I’ve found the Gemini output to be the best but even though I’m spending my API money with them, I’m getting a lot of failures due to this. Yes I could run it again but it’s not something I would like to push to production and may need to consider another model from another company for a while .. Gemini is great but this reliability is concerning

The model is currently overloaded. Please try again later

Again again and again

It’s unbelievable and unacceptable that a company like Google is not large enough or does not have the desire to solve this chronic problem. Move it!

Hi all,

As we have so many models, can you report using the following structure:

1. Which model is being used that caused the error?

2. Which platform are you using the model?
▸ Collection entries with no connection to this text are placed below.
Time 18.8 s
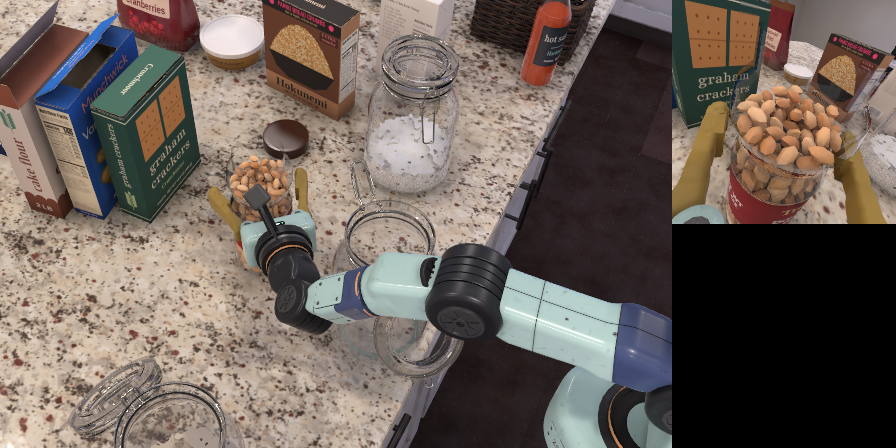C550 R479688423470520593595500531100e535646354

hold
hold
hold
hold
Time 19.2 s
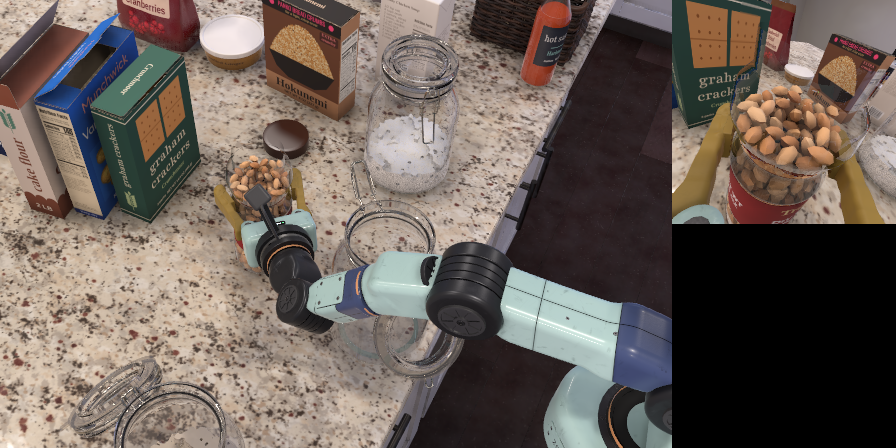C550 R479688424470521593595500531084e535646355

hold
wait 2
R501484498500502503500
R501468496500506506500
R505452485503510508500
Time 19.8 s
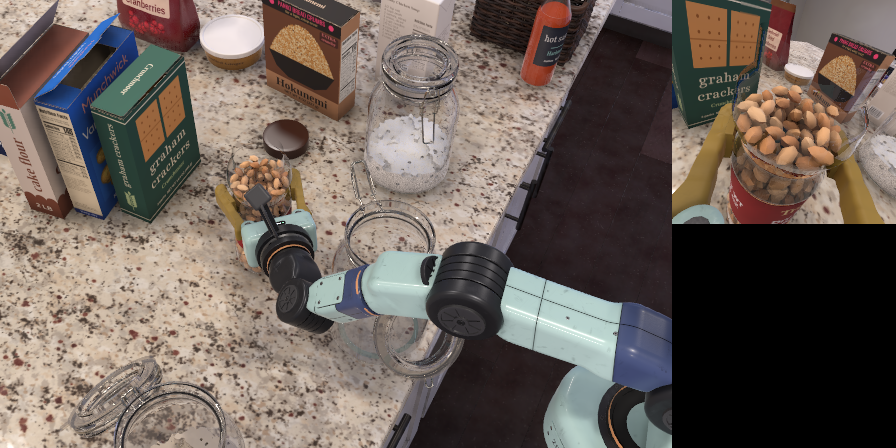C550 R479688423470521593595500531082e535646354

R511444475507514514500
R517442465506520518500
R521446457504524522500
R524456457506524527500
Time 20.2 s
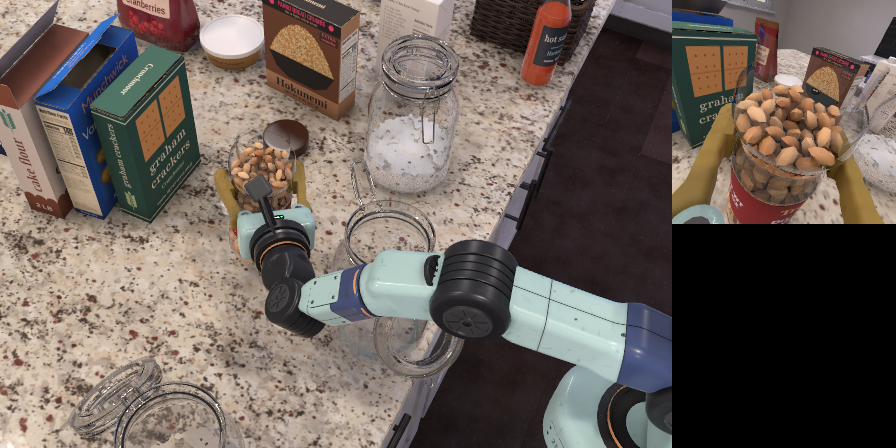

3. Which region are they trying from?

4. Which tier are they on?

5. Paste the exact error message.

Hello, I am responding to your message to say that now, but actually for more than a week, fortunately everything has been sorted out, at least as far as I am concerned. I don’t know about in general, but for me, yes, the prompt responds correctly and at the right speed. I’m very happy that the developers have managed to fix the problem, whether they did something or whether the problem in general has been resolved in some way. I just hope that this problem doesn’t recur in the future, but I remain hopeful that it won’t. Best regards and have a good day :waving_hand:

I dont know if this helps anyone but, I had the same issue when making parallel or sequential requests in bulk, turns out the error happened because I opened clients with those requests aswell which caused the 503 error so it doesnt always mean there is a problem with Google’s infra

Hey there i’‘m also getting same error, i’m just planning to integrate AI in my editor for “Ask AI“, “Continue Writing“ i was used free tier google gemini API key the problem occurring when i keep on raising request i got the message from server modal overloaded try again that’s the exact scenario i was using if i tried after some time i’ll get the output the real problem today evening i need to give a demo to my client so that’s the main prob right now if there is any options to resolve please throw the answer….

Here we are again. I would have gladly done without it, and things seemed to be back to normal, but today, right now, I had to stop because the usual problems came back, the usual message “the model is currently overloaded” and stuff like that. You never completely solved the problem, and clearly those who have the power to do so don’t care about doing anything about it. I have the free plan and I saw that you lowered the limit from 250 to 20, which is your legitimate choice, but if I can’t even use those 20 and to use the prompt I have to make continuous unsuccessful attempts to make a single attempt, then 20 is nothing, they run out in less than a minute.
Fortunately, I’m in the process of closing, so I won’t need this stuff for much longer, but the way you allow it to be used is simply unacceptable. It might as well not exist. It makes me not want to have anything to do with it. I really hope that one day the difficulties will be such that those in charge will decide to reprogram everything and do a reset, perhaps solving all the underlying problems. As things stand, there is no desire to improve things, and I am very sorry about that. I am really sorry that things are like this :disappointed_face:

Also getting the same error just now - using it in apps script to feed a google doc to gemini and have it generate content

Hi @Ivan_Saric , @Gaetano_Sciara @Marudhu_Pandiyan @James_McCabe @Kapenge_Lenco @Ronny_Rodriguez
A 503 error typically indicates a temporary server-side issue, particularly on the free tier, which often resolves automatically after a short period. However, if you continue to experience this issue, please provide the following details to help us understand the context:

  • Billing Tier

  • Model name

  • Region

  • Platform (AI Studio/Gemini API SDK)

  • Complete Error Message

Additionally, it would be beneficial if you could briefly describe the task you are using the API for, or provide the exact prompts used.